As for yesterday, daeron pretty much said it all here.
Today, however, I had a Plan, involving many things around the house. I hung the towel rack. I sorted and put away the boxes of stuff that oidhche gave me when he dismantled his kitchen. I moved the microwave out of my car and into place in my kitchen. And then, I headed to IKEA, to buy the bookcases I've been talking about for months.
I remembered to measure my car before I left, to make sure they'd fit, and determined that I thought they would - just - although I hadn't considered the width, and I think it's possible that they wouldn't fit anyway. I didn't think to check the directions, since I've been there before, but I got there with no wrong turns this time. I even thought to check the shelves and making sure they were in stock before I pulled my cart around.
I couldn't move the damn box.
A kind gentleman even offered to help me get them onto the cart, and there were plenty of IKEA employees around who would have helped with that and with loading my car. I wouldn't have been able to get them out when I got home again. (As it turns out, I probably wouldn't have been able to get them in in the first place, so I guess it's just as well, but still...)
I am so angry and frustrated. I thought this would be simple. Instead, it appears to be impossible. I truly despise having to give up on things I really want because of my limitations. I drove home in tears. And now, I want to punch a wall, or destroy something.

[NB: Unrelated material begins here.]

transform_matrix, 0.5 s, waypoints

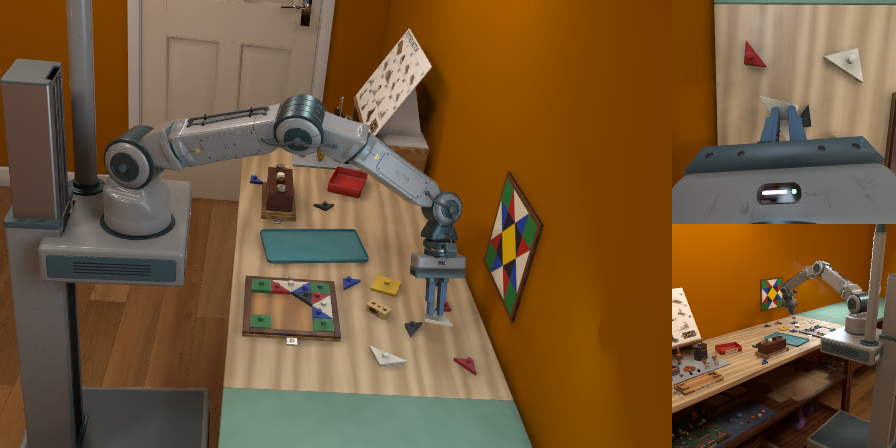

ETA: Obviously it's not completely impossible to acquire the bookcases. What's impossible is doing it the way I wanted. I wanted to just go and do it myself, to actually accomplish something I wanted on my own. Instead, I will have to do rather a lot of planning and organizing, to rent a van, and to ask yet another favor I can't repay from one or more of my friends. All in all, instead of being a simple joy, it becomes a stressful burden. And that's what I'm angry and frustrated about, not the fairly straightforward events of the day.